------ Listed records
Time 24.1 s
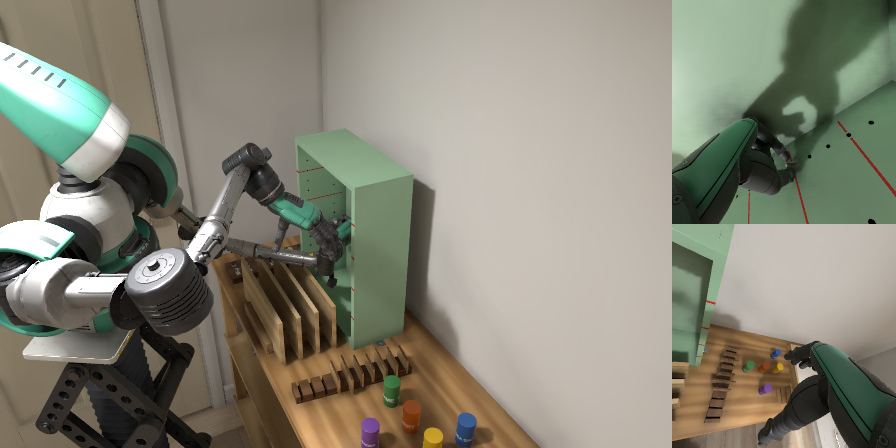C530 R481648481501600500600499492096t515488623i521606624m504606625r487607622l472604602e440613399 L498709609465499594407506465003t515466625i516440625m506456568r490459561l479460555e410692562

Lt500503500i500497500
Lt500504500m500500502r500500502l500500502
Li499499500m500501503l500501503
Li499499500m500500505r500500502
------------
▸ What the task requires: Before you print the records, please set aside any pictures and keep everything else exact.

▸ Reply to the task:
Time 24.1 s
C530 R481648481501600500600499492096t515488623i521606624m504606625r487607622l472604602e440613399 L498709609465499594407506465003t515466625i516440625m506456568r490459561l479460555e410692562

Lt500503500i500497500
Lt500504500m500500502r500500502l500500502
Li499499500m500501503l500501503
Li499499500m500500505r500500502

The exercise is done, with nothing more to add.